Uncommon Culinary Preferences: Jerry Jones' Taste for Wild Game and His Players' Palate Adventures
In the world of the NFL, where adrenaline and competition dominate the limelight, it's rare to discover the personal quirks and preferences of its key figures. However, Dallas Cowboys owner and general manager Jerry Jones provides a captivating glimpse into his culinary tastes that veer away from the conventional.
It appears that Jones' palate is as adventurous as some of his business ventures. Known to indulge in the delights of raccoon and squirrel, Jones speaks with fondness of these unconventional delicacies. "I've eaten a lot of raccoon," he reveals. "Yes, the answer is yes. I've eaten it hunting, and I've actually had it served by my mom at the table away from hunting." It's a statement that echoes the rustic, familial ties to some of his early dining experiences.
Jones' appreciation doesn't end with raccoon. Squirrel holds a notable place in the hall of his culinary memories. "One of my favorites is squirrel. It's wonderful, and my mother could do a great job of [preparing] it. We all had our favorite pieces," he shares, painting a picture of familial warmth around the dining table, possibly during his life before the glitz and glam of NFL ownership.
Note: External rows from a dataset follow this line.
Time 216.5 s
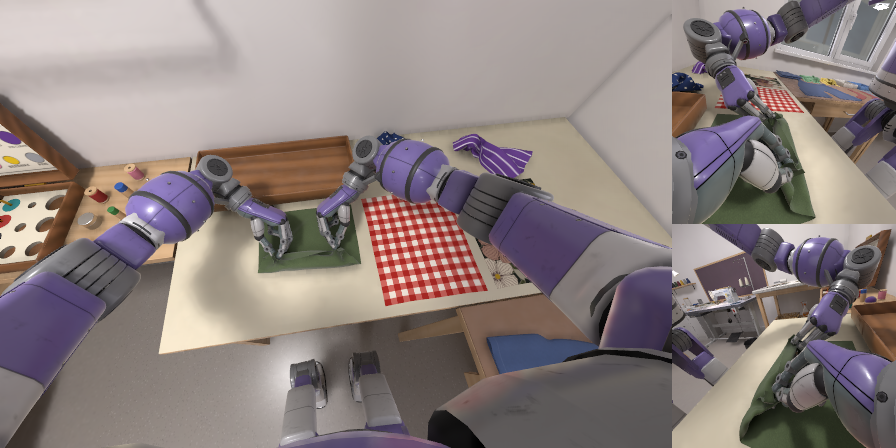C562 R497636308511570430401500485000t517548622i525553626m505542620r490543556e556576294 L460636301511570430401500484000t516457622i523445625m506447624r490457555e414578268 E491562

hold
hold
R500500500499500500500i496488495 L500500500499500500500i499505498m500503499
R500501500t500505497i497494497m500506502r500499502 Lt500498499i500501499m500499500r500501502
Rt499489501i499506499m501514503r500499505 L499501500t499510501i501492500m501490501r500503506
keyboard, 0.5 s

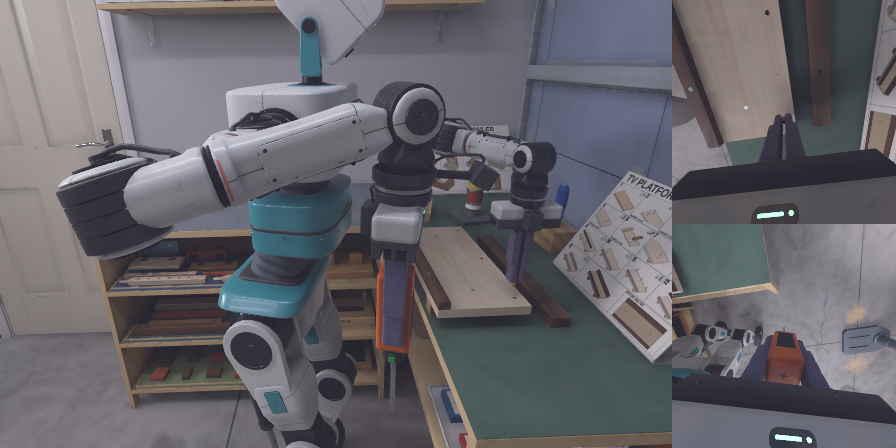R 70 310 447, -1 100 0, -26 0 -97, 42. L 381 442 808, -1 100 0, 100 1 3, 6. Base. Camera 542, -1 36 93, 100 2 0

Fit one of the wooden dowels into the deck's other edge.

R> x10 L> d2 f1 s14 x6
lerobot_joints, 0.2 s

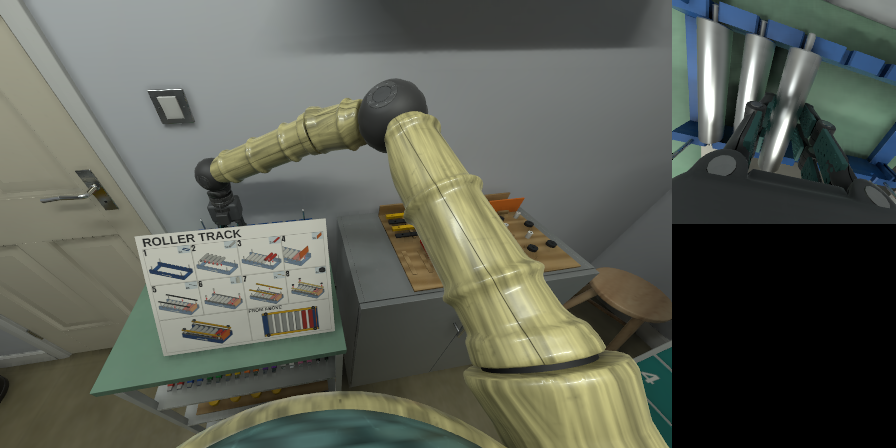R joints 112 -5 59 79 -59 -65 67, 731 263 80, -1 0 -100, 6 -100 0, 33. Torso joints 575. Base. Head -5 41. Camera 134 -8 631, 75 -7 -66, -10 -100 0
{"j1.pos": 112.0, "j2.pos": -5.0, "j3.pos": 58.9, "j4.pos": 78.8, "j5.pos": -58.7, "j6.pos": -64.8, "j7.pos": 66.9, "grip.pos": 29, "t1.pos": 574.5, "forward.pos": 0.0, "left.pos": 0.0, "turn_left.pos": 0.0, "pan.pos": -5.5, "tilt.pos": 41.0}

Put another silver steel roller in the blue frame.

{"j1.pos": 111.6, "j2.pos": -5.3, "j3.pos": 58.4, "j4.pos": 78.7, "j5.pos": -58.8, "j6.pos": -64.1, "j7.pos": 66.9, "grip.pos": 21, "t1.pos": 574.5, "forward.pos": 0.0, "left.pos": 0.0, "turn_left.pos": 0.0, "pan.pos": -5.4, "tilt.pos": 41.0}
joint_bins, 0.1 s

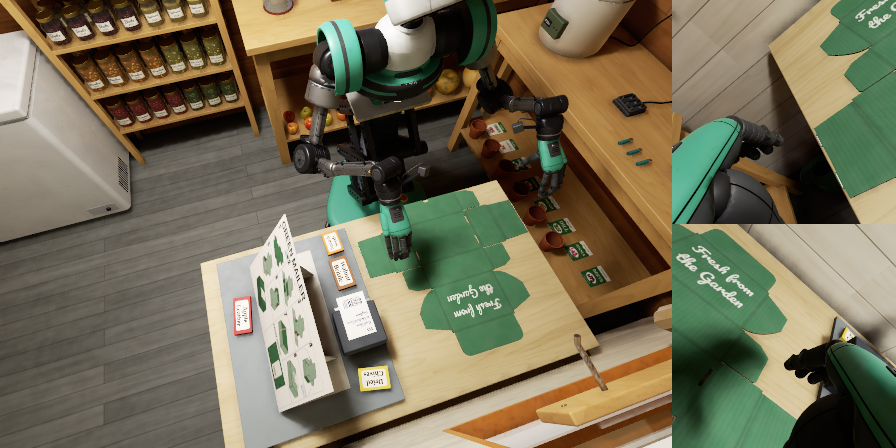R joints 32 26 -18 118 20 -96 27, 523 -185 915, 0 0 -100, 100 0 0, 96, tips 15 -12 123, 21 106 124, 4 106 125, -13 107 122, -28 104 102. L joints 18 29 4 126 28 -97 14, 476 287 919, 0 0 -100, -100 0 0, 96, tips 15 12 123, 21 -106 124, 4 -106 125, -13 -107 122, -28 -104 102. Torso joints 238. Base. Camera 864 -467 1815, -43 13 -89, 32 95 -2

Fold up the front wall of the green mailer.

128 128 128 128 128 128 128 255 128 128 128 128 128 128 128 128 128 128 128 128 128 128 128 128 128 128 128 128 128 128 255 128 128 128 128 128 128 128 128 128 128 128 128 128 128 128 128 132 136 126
Yet, the intriguing taste for such game does not seem to have permeated throughout the Cowboys' locker room, where more mainstream tastes might be expected. Nevertheless, it finds a familiar resonance with one Cowboys player, who hails from a region known for its own unique gastronomic culture.
KaVontae Turpin, a standout from Louisiana, speaks with familiarity when discussing Jones’ preferences. "I love squirrel too, you know I'm from Louisiana, so we eat that type of stuff down there," he mentions, with an easy confidence shaped by his roots. The cultural acceptance of dining on what many might consider unconventional fare runs deep in Louisiana cuisine, where alligator and frog legs often make it to the plate. "In Louisiana, we eat those types of things. Alligator, frog legs, all that type of stuff..." Turpin comments, acknowledging the shared nuances of regional culinary habits.
On the other hand, cowboys' cornerback Jourdan Lewis steers decidedly towards more traditional options, perhaps a nod to his upbringing in Detroit. "Maybe quail, maybe that's the gamiest thing I've ever got. I like bison," he concedes, distancing himself from the gamier choices of Jones and Turpin. His admission, "I'm basic proteins, I'm ok. ... I'm from up north. I don’t know nothing about that bro," captures the culinary divide that often characterizes the diverse melting pot of athletes hailing from varied geographic backgrounds.
This blend of tastes reflects more than just preferences; it underscores the varied culture within a single NFL team. The Cowboys, like many professional sports teams, are a microcosm of America’s vast and diverse landscape, where individuals bring parts of their backgrounds into the fold, shaping the team’s narrative both on and off the field.
In an era where athletes’ diets are frequently under scrutiny, Jones’ preferences for raccoon and squirrel poignantly highlight personal traditions that transcend the typical high-protein, athlete-focused diet. They remind us that food, in many ways, is tied to identity and memory. It serves as a bridge connecting past and present, bringing comfort and nostalgia, even to the most formidable figures in professional sports.
So, the next time the Dallas Cowboys take the field, one might consider the unique stories that intertwine, from raccoon dinners to bison feasts, making up the rich tapestry that is not just NFL football but an American tradition unto its own. Perhaps it lends a new understanding—a bone-deep connection—of where these men come from, and what flavors, both literal and metaphorical, they bring to the game.